Sunday, June 26, 2011

In defence of traditional marriage

This week, I have been too busy to write further about the encounter between Jesus and the Samarian woman at the well (John 4:1-42), but the topic hasn't left me yet, and I hope to return next week.

One line of thought that I might consider further is how Jesus reacts to the woman, who appears to be in a highly undesirable domestic union; she has had five husbands and the man she was presently with was not her husband (John 4:18). Interestingly, Jesus knows all about her circumstances, but does not give her a lecture on morality. Does this tell us something about Jesus' views on marriage?

I have no doubt that Jesus (like his Jewish contemporaries) had what we would regard as a highly conservative view on marriage and sexual morality. So, why does he not rebuke the woman for her immorality? The answer, I believe, is that he is saying to the woman that her sins are not what define her, and neither do her "marriages". He offers her a fresh start, and I believe she takes it (I'll explain how and why in a subsequent post).

Does this weaken the argument to preserve the traditional view that marriage is an exclusive, intimate union between a man and woman? To put it bluntly, does Jesus even care about marriage? Yes, I believe he does, but he puts it where it belongs, in the created order, which would make little sense if it were to be divorced from its creator. Marriage is important, but like all creatures, it is only important and meaningful because of it's relationship with the creator (see Matt 6:33). That's why the focus in John 4:1-42 is not on marriage, but the relationship between the woman and Jesus.

Of course, it's impossible to address the subject of marriage without also addressing the current controversy on changing legal definitions of marriage to include same-sex partnerships. Despite the enthusiasm of the media (particularly British and Australian TV - I can't comment on American TV) in promoting same sex marriage, there are good reasons to defend the institution of marriage as an exclusive, intimate and publicly affirmed union between one man and one woman. I worry that those who wish to retain this traditional view may be increasingly marginalized and silenced by (unfounded) claims of bigotry and prejudice. I don't wish to argue the case here and now, but I do recommend a reasoned paper for those who might be interested further here, http://www.nswchurches.org/Resources/Papers/Revising_Marriage_pastors.pdf

Friday, June 17, 2011

John 4:1-42 Jesus and the Samaritan Woman Part 3

As in previous weeks (4th June and 11th June), I’m continuing in my preparations for preaching on John 4:1-42 in August by blogging my thoughts and finding what, if any, generate the most interest.

The issue that’s been on my mind this week is the apparent paradox of the unnamed Samaritan woman in the story. The paradox is this; she’s an outcast in her home town, but it’s her testimony that persuades her neighbors to faith in Christ, which can hardly be expected of someone with no credibility in her own community.

I believe that the paradox can be resolved by considering the situation from the perspective of the author (John). That might sound like a trite thing for me to say, but too often we rush into trying to understand scripture from our own perspective, rather than respecting the perspective of the people who first wrote it down.

An outcast in her home town


John’s Gospel is full of apparently incidental details, which support the veracity of his account. In verse 4:6, John notes that it was about noon that Jesus sat down at the well, at which time the Samaritan woman came to draw water (4:7).

It’s in the heat of the day, and Jesus is understandably tired and thirsty (4:6, John doesn’t present a super-human Jesus who is unconstrained by human needs and weaknesses). What is remarkable about this setting is that normally, the women would fill their jars first thing in the morning, when it was cooler and more convenient for the day’s chores, but this woman comes at noon. She probably does so because the other women of the town are absent, and she chooses to avoid them.

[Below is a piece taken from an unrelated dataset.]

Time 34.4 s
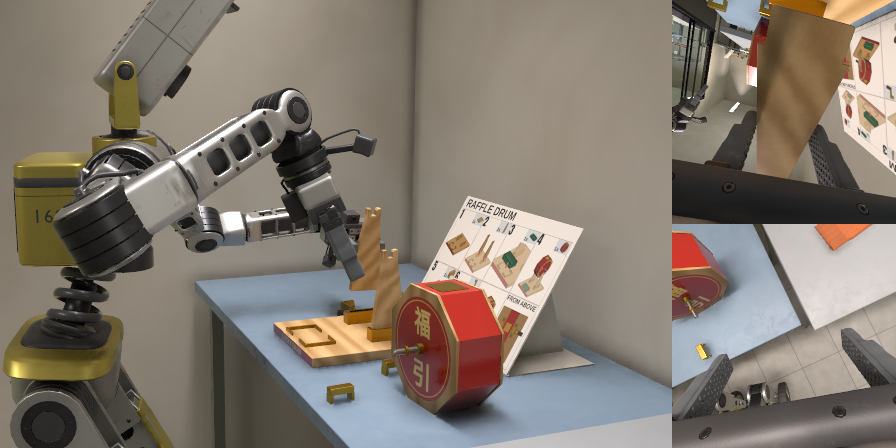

The reasons for her elusiveness are probably linked to her scandalous domestic arrangements, which Jesus brings to light in verse 4:18; she has had five husbands and the man she was with was not her husband.

Husbands and men

Live-in relationships today are considered the norm (for all the wrong reasons, I believe), but in Jesus’ day they were regarded as shameful. We don’t know the reasons behind the Samaritan woman’s relationships but, as they say, it takes two to tango. Possibly, she flitted from man to man, always in search of a better deal (though the issue of dowries comes to the fore); possibly the fickle men she got entangled with abandoned her; possibly successive husbands died (though this would not have marked her to the same extent as voluntary divorces); possibly she was unable to conceive; probably it was a combination of all or some of the above.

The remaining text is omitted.